The exports of British food to the European Union (EU) have dropped significantly since Brexit, amounting to nearly £3 billion less in trade per year, according to a recent report by the Centre of Inclusive Trade Policy (CITP). This decline has been attributed to the new border controls, including physical inspections and extensive documentation requirements, which have complicated the trading process.
The CITP report reveals that UK food and agricultural exports to the EU have fallen by more than 16% on average over the three years since Britain exited the single market. This decrease is compared to the three years prior to Brexit, with a loss amounting to £2.8 billion annually.
While factors such as the Covid-19 pandemic and Russia’s invasion of Ukraine coincided with this drop, the study indicates that UK-EU trade, particularly in British exports, has failed to recover to pre-Brexit levels.
Calls for a Veterinary Agreement to Ease Trade Barriers
Industry groups and campaigners are urging Keir Starmer to uphold Labour’s election promise of securing a veterinary deal, known as a Sanitary and Phytosanitary (SPS) agreement, with the EU. This agreement could help reduce trade barriers and ease the burden of post-Brexit border checks.

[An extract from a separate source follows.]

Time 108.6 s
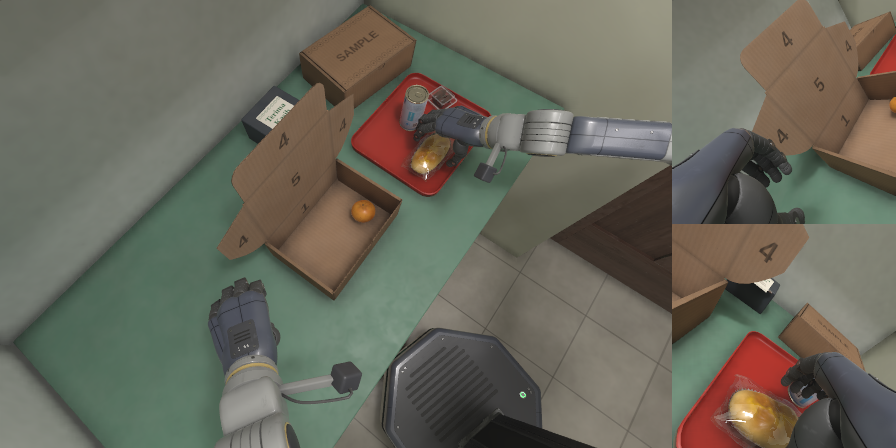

Since officially leaving the single market on 1 January 2021, Britain has faced significant regulatory changes. The EU now treats the UK as a “third country,” requiring health certificates and conducting physical inspections for agricultural imports. Similarly, after delays, the UK imposed reciprocal measures on plant and animal imports in January 2023, with physical checks starting in April. These measures aim to prevent the importation of plant and animal diseases but have added substantial costs and administrative hurdles for exporters.
The CITP report highlights that regulatory requirements have become a “major obstacle” to growth for many businesses. Since Brexit, exporters of meat and dairy products alone have spent over £205 million on export health certificates, according to an earlier report by The Guardian.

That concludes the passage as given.